Shankar Guha Niyogi: Gone, but not forgotten

On Niyogi’s thirtieth death anniversary, SabrangIndia looks back at the long legacy left behind by the trade union leader

Death anniversary Image Courtesy:thewire.in

Farmers on September 28, 2021 celebrate the birth anniversary of freedom fighter Bhagat Singh. However, the day also marks another noteworthy incident – the killing of Indian labour leader Shankar Guha Niyogi in 1991.

Niyogi was the Founder of the Chhattisgarh Mines Shramik Sangh (CMSS) that is now known as the Chhattisgarh Mukti Morcha (CMM). He was a respected trailblazer for mine workers in the state. As a person influenced by Marxist ideology, Niyogi started the labour union run in Dalli Rajhara Mines in Bhilai to fight for the rights of miners in the area. The community included tribal communities and other marginalised sections of society.

Married to a tribal woman Asha, Niyogi considered himself a part of the local group and worked towards solving many issues, especially relating to health and environment.

Contribution for Adivasi community

Particularly in the field of healthcare, Niyogi and his union built a hospital to help the pregnant women and ailing people in society. He also started a campaign called “Let’s Struggle for Health” that called for clean streets, orderly waste management and personal hygiene. In tandem with this, he encouraged people to give up on liquor citing economic and health and even cultural costs, such as domestic violence.

Working on other aspects of the local culture, Niyogi propagated the name of Gond Adivasi freedom fighter Veer Narayan Singh. Similarly, understanding the tribe’s connection with nature he called on a campaign to save the environment, not merely by planting trees or saving forests, but by criticising the Bhilai Steel Plant for destroying traditional livelihood.

Eventually, the Chhattisgarh Mines Shramik Sangh evolved into the CMM that looked at rural issues of other peasant communities like farmers. Their efforts were endorsed by a Supreme Court order that supported the call for the rehabilitation of bonded workers in many villages.

Growth of the CMSS

The CMSS was formed to fight for locals’ cultural identity and upliftment of workers and peasants. Its two mottos ‘Sangharsh aur Nirmaan’ (Struggle and Construction) and ‘Virodh Nahi Vikalp’ (Not resistance, but alternative), reflect this sentiment.

So much so, that its work impressed workers across the state all the way to Maharashtra. In response, Niyogi reached out and helped workers in other areas but struggled to maintain the struggle’s momentum in Dalli Rajhara. Corporates introduced large-scale mechanisation proposals in the mines that would have led to downsizing. Still he managed to save jobs by asking sympathetic engineers to prepare an alternative semi-mechanisation proposal that increased production.

However, Niyogi made enemies as he reached his twenty-fifth birthday. Unlike the CMSS’s headquarters, other regions in the state faced much more aggressive oppression from the corporates. He was threatened multiple times and several of his colleagues were attacked. Finally, on September 28, the beloved leader was shot in his sleep.

Nowadays the CMM that has become a political front, continues other peasant struggles such as that against genetically modified seeds.

Acquittal of those accused in Niyogi’s death

Even after his death, workers remained united to bring Niyogi’s murderers to justice. The trial of his alleged killers and ensuing punishment to the guilty became another form of defiance against the oppression by the corporate class.

In time, a trial court found Simplex industries owner Moolchand Shah, Oswal Iron and Steel Private Limited owner Chandrakant Shah, Gyan Prakash Mishra, Abhay Singh and Awadesh Rai guilty of murder June 1997. It sentenced them to life imprisonment along with a fine of Rs.10 lakhs each for the two industrialists. The hired assassin Paltan Mallah, who was accused of committing other crimes in the region, was sentenced to death.

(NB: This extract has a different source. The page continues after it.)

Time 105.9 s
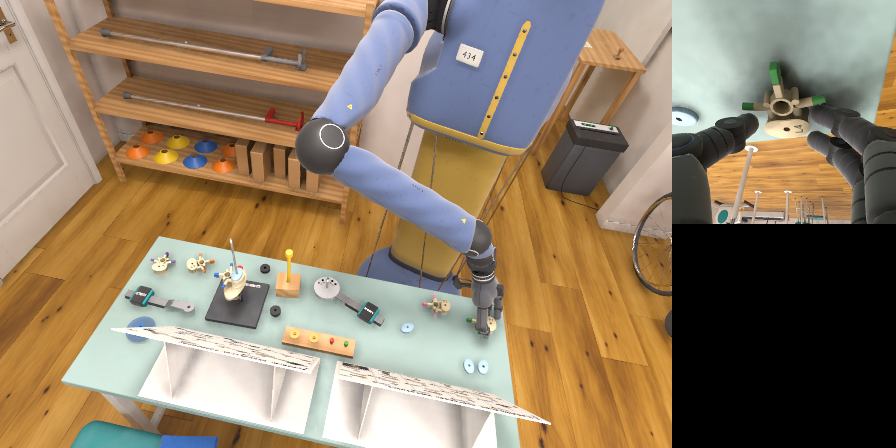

However, a year later, the Madhya Pradesh High Court reversed this judgment and acquitted all accused. In retaliation, both the CBI and the CMM appealed to the Supreme Court. The former even produced Niyogi’s diary and an audio cassette where he had talked about dangers from some of the accused.

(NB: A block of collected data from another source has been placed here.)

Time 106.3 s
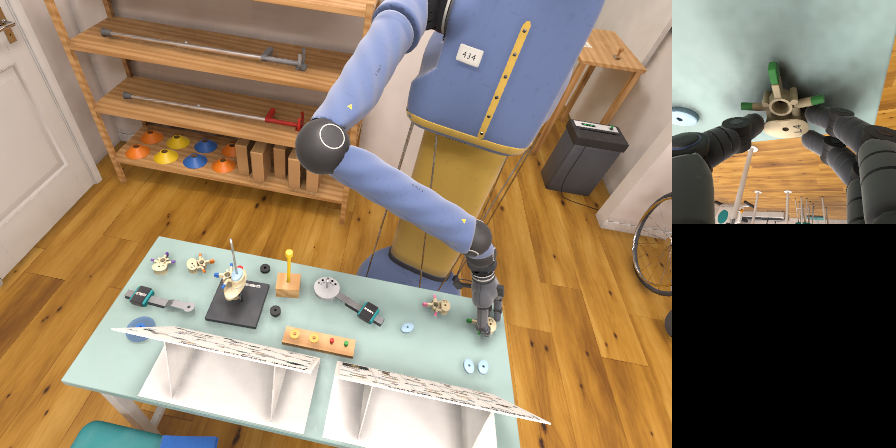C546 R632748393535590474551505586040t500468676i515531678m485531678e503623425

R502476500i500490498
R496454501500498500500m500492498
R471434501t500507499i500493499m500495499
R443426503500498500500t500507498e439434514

Still the apex court only sentenced Mallah to imprisonment for life by relying on his confession to prosecution witness and relative Satyaprakash Nishad. Interestingly, his confession to the same witness about the co-accused giving him money for the crime was deemed insignificant in the absence of any “substantive” evidence.

For the workers community in Bhilai, this case has remained a sore point in their struggle for their rights.